Дружинин влиял не только на характер журнала, но и на «литературный быт» круга «Современника». Литературу он считал возвышенным развлечением, а литераторов — своего рода аристократическими дилетантами, любящими развлекаться, хорошо жить, а не сухарями, предающимися разговорам о Боге, общественных идеалах и прочих скучных вещах. Видя себя душой любой компании (сказывалось гвардейское прошлое), Дружинин активно вовлекал литераторов круга «Современника» в развлечения: к началу 1850-х годов придумалось даже «домашнее» словцо «чернокнижие», которым приятели называли разнообразные совместные «мероприятия», варьировавшиеся в диапазоне от коллективного сочинения непристойных стихов до коллективного же посещения «дев». Под влиянием Дружинина (и, конечно, благодаря склонности остальных) круг «Современника» превратился в это время в веселую компанию беззаботных людей, благородных и честных, но без больших умственных горизонтов, без предельных запросов и претензий на какое-либо воздействие на окружающий мир. Это было во многом вызвано невозможностью участвовать в какой-либо общественной деятельности, подспудным ощущением отсутствия альтернативы. В самой склонности к аморализму, легким формам разврата можно видеть форму протеста против существующего порядка вещей, режима, лицемерно провозглашавшего мораль своим принципом и при этом глубоко аморального (своего рода портрет этой власти как будто пророчески изображен в «Нравственном человеке»).

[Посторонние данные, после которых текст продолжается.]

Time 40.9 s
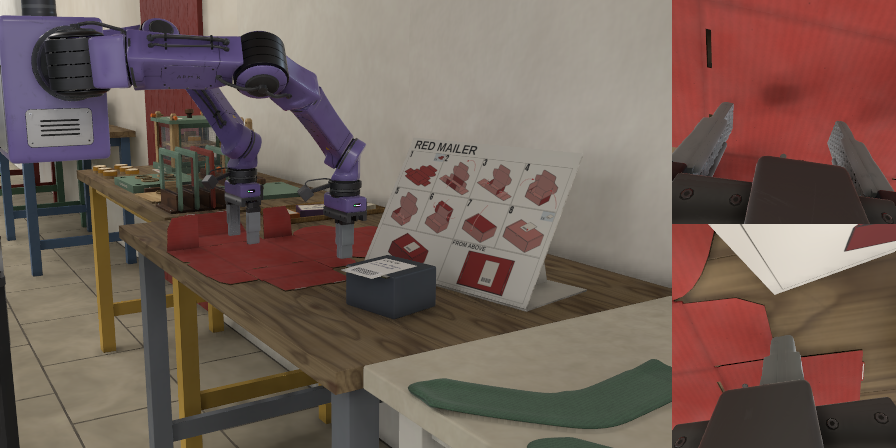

Некрасов недаром позволил Дружинину определять лицо его журнала — он, несомненно, в то время считал его полезным и даже не видел ему альтернативы. Многое сближало поэта с кругом Дружинина, в том числе и образ жизни, основанный на культе изящного, дорогого; ему так же не был чужд принцип брать от жизни всё самое лучшее. Некрасов участвовал в «чернокнижии» во всех его разновидностях, принимал участие в составлении «Сентиментального путешествия Ивана Чернокнижникова…», давал волю разным страстям. Именно в это время увлечение карточной игрой переросло у Некрасова в страсть и даже стало своего рода профессией. А. Я. Панаева писала в феврале 1850 года своей подруге М. Л. Огаревой: «Нек[расов]: работает, пиет и тоже играет в карты…»
Тем не менее, скорее всего, Некрасов не считал Дружинина достойной заменой Белинскому, не мог относиться к тому направлению (а скорее отсутствию направления), которое принял журнал, иначе как к временному его состоянию. Именно во время «правления» автора «Сентиментального путешествия Ивана Чернокнижникова…» Некрасов называл «Современник» очень плохим и даже «пошлым». Скорее всего, и некоторые другие члены круга не считали, что та жизнь, которую они ведут, и та литературная продукция, которую производят, по большому счету достойны русского литератора (например, не мог быть доволен блестящий экономист Владимир Алексеевич Милютин, в 1847 году выступивший в печати с серьезными статьями по актуальным вопросам экономической теории и политики, а теперь вынужденный писать в «Современнике» о беспринципном древнегреческом политическом деятеле Алкивиаде и журналах XVIII века). Но эта компания и эти развлечения позволяли легче переносить тяготы труда, цензурного давления, общего гнета эпохи. Видимо, и Дружинину редактор «Современника» никогда не был по-настоящему социально и человечески близок. Он записал в дневнике: «Особенность в характере Некрасова, происходящая ли от болезни, истощения или жизни в подлом кругу и с скверной деятельностью». Белинский никогда не охарактеризовал бы окружение Некрасова такими словами, как «подлый круг».
Несмотря на плодовитость Дружинина, на готовность Григоровича много писать для «Современника», на некоторый приток новых литераторов, пригодного к печати материала всё равно не хватало, и практически сразу после окончания публикации в «Современнике» «Трех стран света» его соавторы начали печатать новый сериальный роман «Мертвое озеро». Как и его предшественник, он написан по законам массовой литературы: с большим количеством персонажей, неожиданными сюжетными поворотами и торжеством добродетели в финале. Роман этот сильно уступал «Трем странам света», хотя тоже имел читательский успех. Считается, что в нем вклад Панаевой существеннее, чем Некрасова: большое место в книге занимает описание театрального быта, хорошо знакомого обоим соавторам, но поданного в том ракурсе, который был явно ближе Авдотье Яковлевне. Думается, не от хорошей жизни Некрасов обратился к литературной критике: вместе с Боткиным, с которым он в это время сблизился, он задумал цикл статей «Русские второстепенные поэты». Несомненно, его перу принадлежит первая статья цикла, в которой автор одним из первых высоко оценил поэзию Тютчева, безоговорочно причислив его к первоклассным талантам, достойным встать рядом с Пушкиным и Лермонтовым. Принял участие Некрасов и в критическом отделе — мелкими заметками и вставками в чужие рецензии.